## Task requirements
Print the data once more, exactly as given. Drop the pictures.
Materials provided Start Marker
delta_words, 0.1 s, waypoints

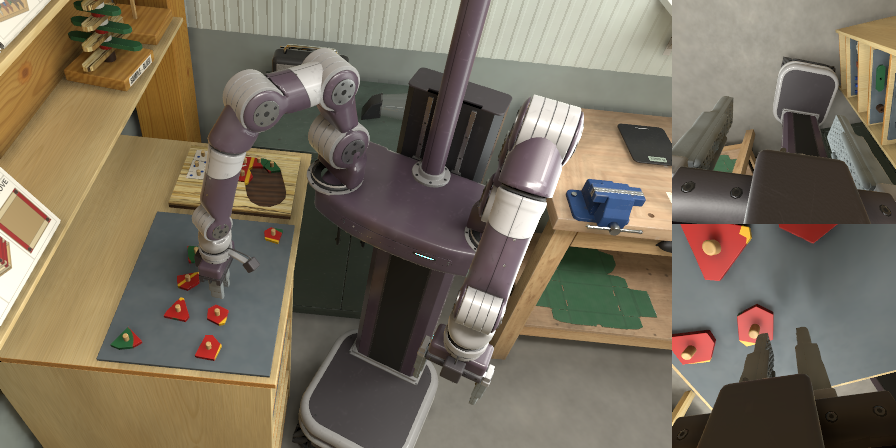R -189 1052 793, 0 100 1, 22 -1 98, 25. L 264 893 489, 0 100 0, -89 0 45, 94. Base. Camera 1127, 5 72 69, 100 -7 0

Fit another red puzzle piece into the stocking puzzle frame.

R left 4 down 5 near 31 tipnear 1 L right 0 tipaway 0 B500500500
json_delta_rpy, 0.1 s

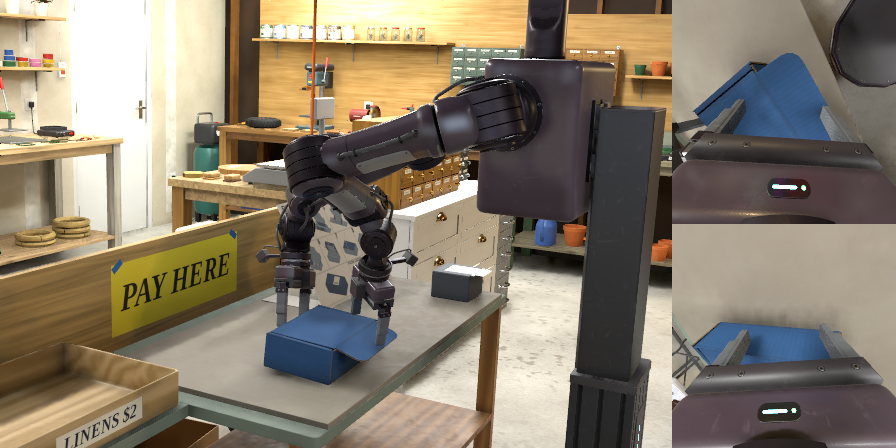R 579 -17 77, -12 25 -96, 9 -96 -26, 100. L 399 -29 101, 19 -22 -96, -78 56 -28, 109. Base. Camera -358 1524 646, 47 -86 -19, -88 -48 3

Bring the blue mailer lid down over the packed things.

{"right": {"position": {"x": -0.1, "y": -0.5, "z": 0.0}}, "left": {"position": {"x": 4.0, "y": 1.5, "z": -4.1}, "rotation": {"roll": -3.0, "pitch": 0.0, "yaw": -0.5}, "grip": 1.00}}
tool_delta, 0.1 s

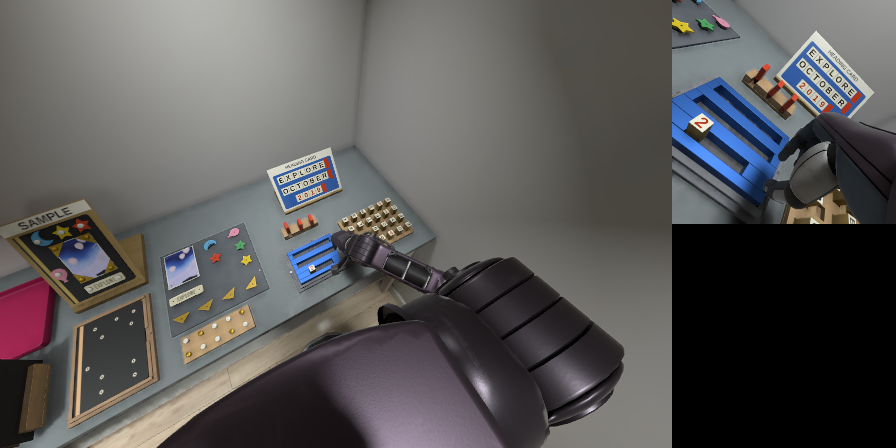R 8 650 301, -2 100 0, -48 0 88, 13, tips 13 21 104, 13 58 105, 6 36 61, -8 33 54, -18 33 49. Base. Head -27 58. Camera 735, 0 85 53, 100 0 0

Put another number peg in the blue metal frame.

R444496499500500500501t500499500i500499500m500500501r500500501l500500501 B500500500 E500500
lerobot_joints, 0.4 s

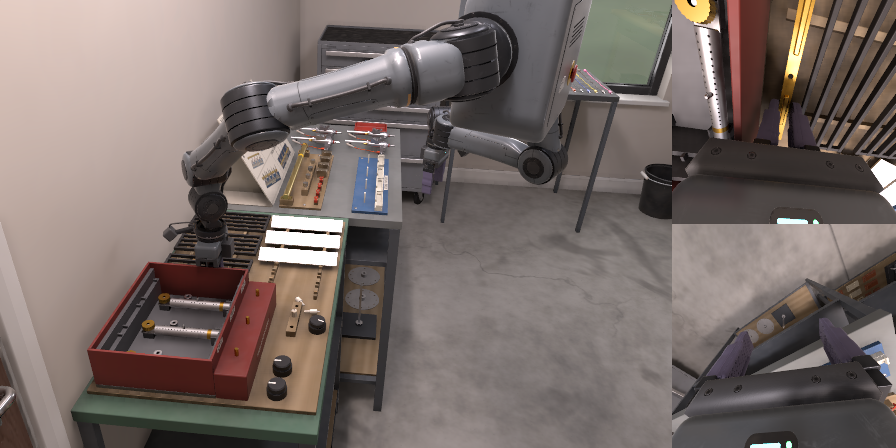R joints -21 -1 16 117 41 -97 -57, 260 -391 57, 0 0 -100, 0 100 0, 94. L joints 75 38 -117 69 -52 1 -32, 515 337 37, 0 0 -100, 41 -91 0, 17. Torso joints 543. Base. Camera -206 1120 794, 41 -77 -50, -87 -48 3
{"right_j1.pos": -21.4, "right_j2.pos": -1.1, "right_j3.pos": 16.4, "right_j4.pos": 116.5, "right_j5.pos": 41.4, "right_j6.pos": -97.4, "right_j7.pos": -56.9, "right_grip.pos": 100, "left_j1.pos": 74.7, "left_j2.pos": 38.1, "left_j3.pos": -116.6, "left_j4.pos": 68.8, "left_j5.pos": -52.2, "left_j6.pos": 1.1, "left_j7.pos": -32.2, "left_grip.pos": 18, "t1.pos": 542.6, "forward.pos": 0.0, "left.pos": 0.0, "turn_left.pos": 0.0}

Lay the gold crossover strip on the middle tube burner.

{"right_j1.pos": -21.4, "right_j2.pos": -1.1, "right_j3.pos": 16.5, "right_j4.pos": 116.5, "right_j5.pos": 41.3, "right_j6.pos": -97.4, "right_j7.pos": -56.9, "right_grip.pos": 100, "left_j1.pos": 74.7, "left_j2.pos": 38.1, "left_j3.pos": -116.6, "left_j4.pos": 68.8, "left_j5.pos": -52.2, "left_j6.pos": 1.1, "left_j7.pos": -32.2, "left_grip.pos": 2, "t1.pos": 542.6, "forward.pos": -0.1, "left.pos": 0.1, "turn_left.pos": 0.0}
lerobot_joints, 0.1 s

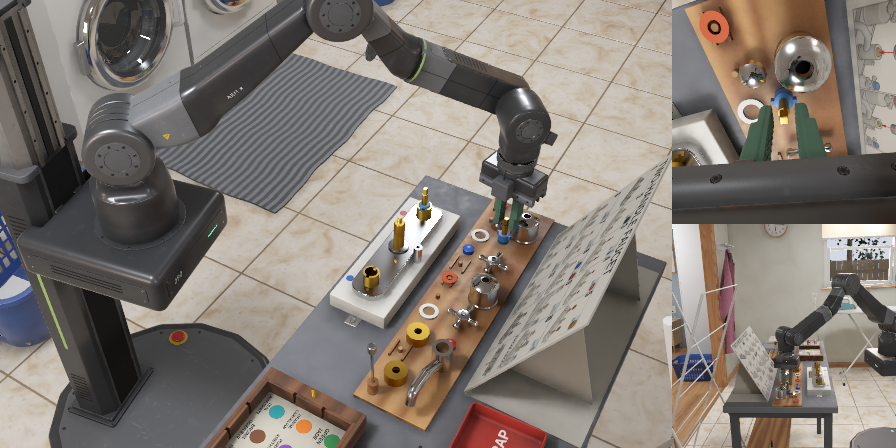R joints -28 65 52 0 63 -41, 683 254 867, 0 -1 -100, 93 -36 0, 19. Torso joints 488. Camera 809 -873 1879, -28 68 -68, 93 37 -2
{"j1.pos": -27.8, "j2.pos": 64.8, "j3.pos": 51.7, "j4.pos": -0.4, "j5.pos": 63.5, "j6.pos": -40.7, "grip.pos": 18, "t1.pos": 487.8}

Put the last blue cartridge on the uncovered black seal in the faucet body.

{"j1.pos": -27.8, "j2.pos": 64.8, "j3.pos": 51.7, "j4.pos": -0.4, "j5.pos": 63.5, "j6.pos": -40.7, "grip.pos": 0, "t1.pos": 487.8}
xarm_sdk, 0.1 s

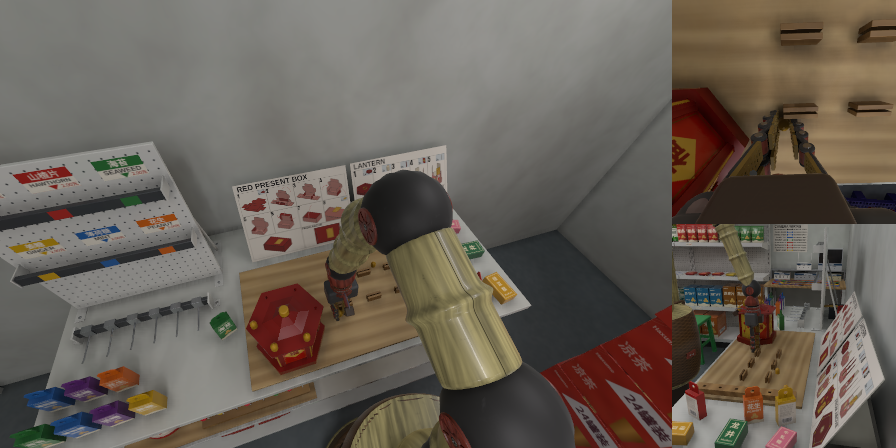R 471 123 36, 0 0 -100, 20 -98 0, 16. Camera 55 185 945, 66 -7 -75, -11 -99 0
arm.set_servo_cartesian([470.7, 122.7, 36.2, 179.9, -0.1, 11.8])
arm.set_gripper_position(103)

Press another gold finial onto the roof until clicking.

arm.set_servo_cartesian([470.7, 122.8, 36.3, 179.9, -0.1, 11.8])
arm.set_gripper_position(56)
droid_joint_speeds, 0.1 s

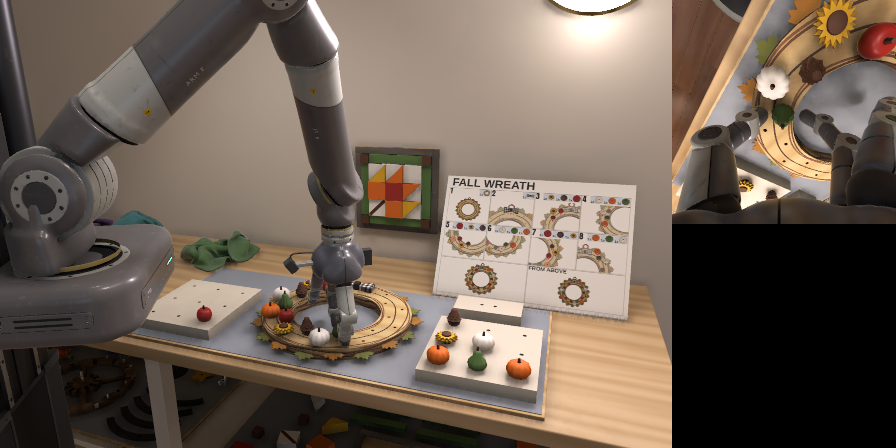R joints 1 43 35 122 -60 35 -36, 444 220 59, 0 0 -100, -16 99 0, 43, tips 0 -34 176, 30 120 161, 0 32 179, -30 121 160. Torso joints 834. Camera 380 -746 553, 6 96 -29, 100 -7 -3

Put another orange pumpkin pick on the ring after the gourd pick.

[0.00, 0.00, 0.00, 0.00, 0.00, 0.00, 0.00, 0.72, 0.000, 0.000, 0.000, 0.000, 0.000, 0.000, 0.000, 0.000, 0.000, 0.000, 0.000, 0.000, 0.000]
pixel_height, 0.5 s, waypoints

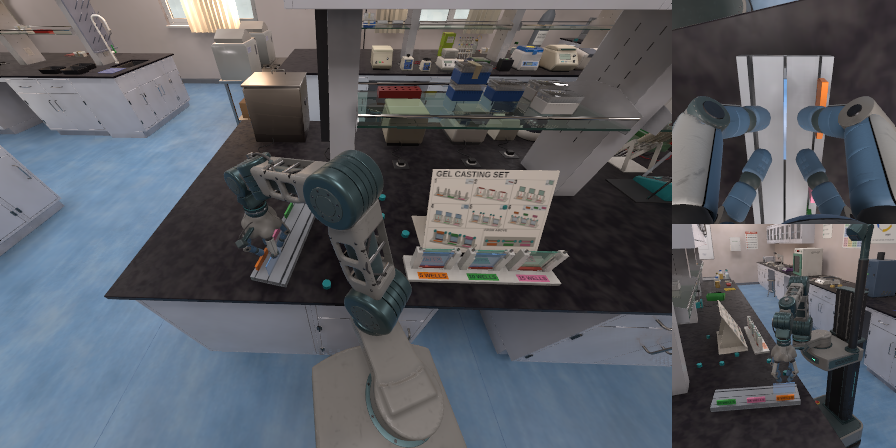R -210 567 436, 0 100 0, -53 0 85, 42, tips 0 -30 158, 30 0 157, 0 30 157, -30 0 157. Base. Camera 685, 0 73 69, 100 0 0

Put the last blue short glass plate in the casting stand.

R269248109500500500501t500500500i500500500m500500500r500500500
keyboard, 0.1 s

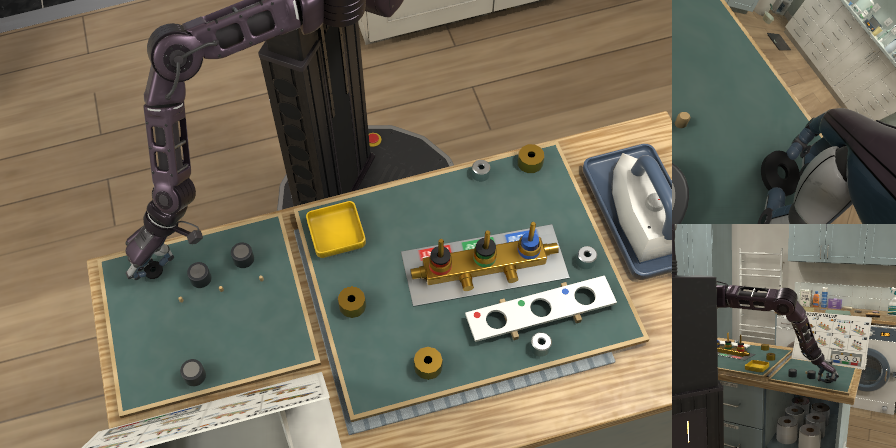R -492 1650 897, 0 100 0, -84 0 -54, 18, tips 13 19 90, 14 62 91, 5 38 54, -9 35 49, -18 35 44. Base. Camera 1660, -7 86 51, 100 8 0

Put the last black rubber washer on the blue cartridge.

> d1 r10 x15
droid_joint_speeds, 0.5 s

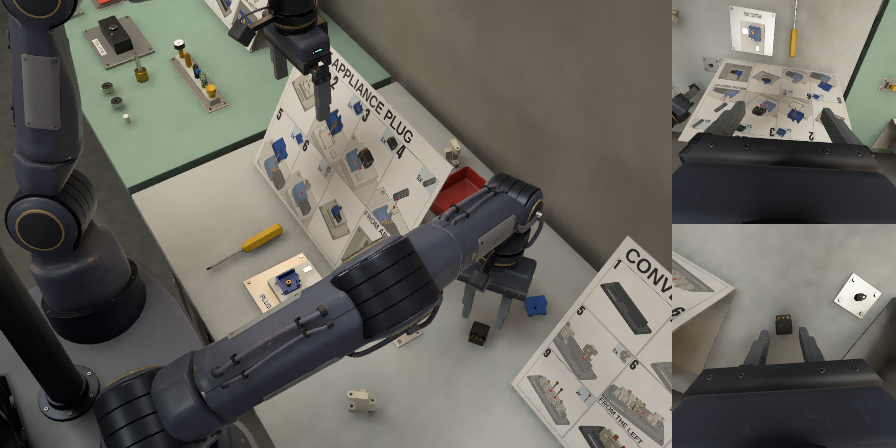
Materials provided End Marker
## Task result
delta_words, 0.1 s, waypoints

R -189 1052 793, 0 100 1, 22 -1 98, 25. L 264 893 489, 0 100 0, -89 0 45, 94. Base. Camera 1127, 5 72 69, 100 -7 0

Fit another red puzzle piece into the stocking puzzle frame.

R left 4 down 5 near 31 tipnear 1 L right 0 tipaway 0 B500500500
json_delta_rpy, 0.1 s

R 579 -17 77, -12 25 -96, 9 -96 -26, 100. L 399 -29 101, 19 -22 -96, -78 56 -28, 109. Base. Camera -358 1524 646, 47 -86 -19, -88 -48 3

Bring the blue mailer lid down over the packed things.

{"right": {"position": {"x": -0.1, "y": -0.5, "z": 0.0}}, "left": {"position": {"x": 4.0, "y": 1.5, "z": -4.1}, "rotation": {"roll": -3.0, "pitch": 0.0, "yaw": -0.5}, "grip": 1.00}}
tool_delta, 0.1 s

R 8 650 301, -2 100 0, -48 0 88, 13, tips 13 21 104, 13 58 105, 6 36 61, -8 33 54, -18 33 49. Base. Head -27 58. Camera 735, 0 85 53, 100 0 0

Put another number peg in the blue metal frame.

R444496499500500500501t500499500i500499500m500500501r500500501l500500501 B500500500 E500500
lerobot_joints, 0.4 s

R joints -21 -1 16 117 41 -97 -57, 260 -391 57, 0 0 -100, 0 100 0, 94. L joints 75 38 -117 69 -52 1 -32, 515 337 37, 0 0 -100, 41 -91 0, 17. Torso joints 543. Base. Camera -206 1120 794, 41 -77 -50, -87 -48 3
{"right_j1.pos": -21.4, "right_j2.pos": -1.1, "right_j3.pos": 16.4, "right_j4.pos": 116.5, "right_j5.pos": 41.4, "right_j6.pos": -97.4, "right_j7.pos": -56.9, "right_grip.pos": 100, "left_j1.pos": 74.7, "left_j2.pos": 38.1, "left_j3.pos": -116.6, "left_j4.pos": 68.8, "left_j5.pos": -52.2, "left_j6.pos": 1.1, "left_j7.pos": -32.2, "left_grip.pos": 18, "t1.pos": 542.6, "forward.pos": 0.0, "left.pos": 0.0, "turn_left.pos": 0.0}

Lay the gold crossover strip on the middle tube burner.

{"right_j1.pos": -21.4, "right_j2.pos": -1.1, "right_j3.pos": 16.5, "right_j4.pos": 116.5, "right_j5.pos": 41.3, "right_j6.pos": -97.4, "right_j7.pos": -56.9, "right_grip.pos": 100, "left_j1.pos": 74.7, "left_j2.pos": 38.1, "left_j3.pos": -116.6, "left_j4.pos": 68.8, "left_j5.pos": -52.2, "left_j6.pos": 1.1, "left_j7.pos": -32.2, "left_grip.pos": 2, "t1.pos": 542.6, "forward.pos": -0.1, "left.pos": 0.1, "turn_left.pos": 0.0}
lerobot_joints, 0.1 s

R joints -28 65 52 0 63 -41, 683 254 867, 0 -1 -100, 93 -36 0, 19. Torso joints 488. Camera 809 -873 1879, -28 68 -68, 93 37 -2
{"j1.pos": -27.8, "j2.pos": 64.8, "j3.pos": 51.7, "j4.pos": -0.4, "j5.pos": 63.5, "j6.pos": -40.7, "grip.pos": 18, "t1.pos": 487.8}

Put the last blue cartridge on the uncovered black seal in the faucet body.

{"j1.pos": -27.8, "j2.pos": 64.8, "j3.pos": 51.7, "j4.pos": -0.4, "j5.pos": 63.5, "j6.pos": -40.7, "grip.pos": 0, "t1.pos": 487.8}
xarm_sdk, 0.1 s

R 471 123 36, 0 0 -100, 20 -98 0, 16. Camera 55 185 945, 66 -7 -75, -11 -99 0
arm.set_servo_cartesian([470.7, 122.7, 36.2, 179.9, -0.1, 11.8])
arm.set_gripper_position(103)

Press another gold finial onto the roof until clicking.

arm.set_servo_cartesian([470.7, 122.8, 36.3, 179.9, -0.1, 11.8])
arm.set_gripper_position(56)
droid_joint_speeds, 0.1 s

R joints 1 43 35 122 -60 35 -36, 444 220 59, 0 0 -100, -16 99 0, 43, tips 0 -34 176, 30 120 161, 0 32 179, -30 121 160. Torso joints 834. Camera 380 -746 553, 6 96 -29, 100 -7 -3

Put another orange pumpkin pick on the ring after the gourd pick.

[0.00, 0.00, 0.00, 0.00, 0.00, 0.00, 0.00, 0.72, 0.000, 0.000, 0.000, 0.000, 0.000, 0.000, 0.000, 0.000, 0.000, 0.000, 0.000, 0.000, 0.000]
pixel_height, 0.5 s, waypoints

R -210 567 436, 0 100 0, -53 0 85, 42, tips 0 -30 158, 30 0 157, 0 30 157, -30 0 157. Base. Camera 685, 0 73 69, 100 0 0

Put the last blue short glass plate in the casting stand.

R269248109500500500501t500500500i500500500m500500500r500500500
keyboard, 0.1 s

R -492 1650 897, 0 100 0, -84 0 -54, 18, tips 13 19 90, 14 62 91, 5 38 54, -9 35 49, -18 35 44. Base. Camera 1660, -7 86 51, 100 8 0

Put the last black rubber washer on the blue cartridge.

> d1 r10 x15
droid_joint_speeds, 0.5 s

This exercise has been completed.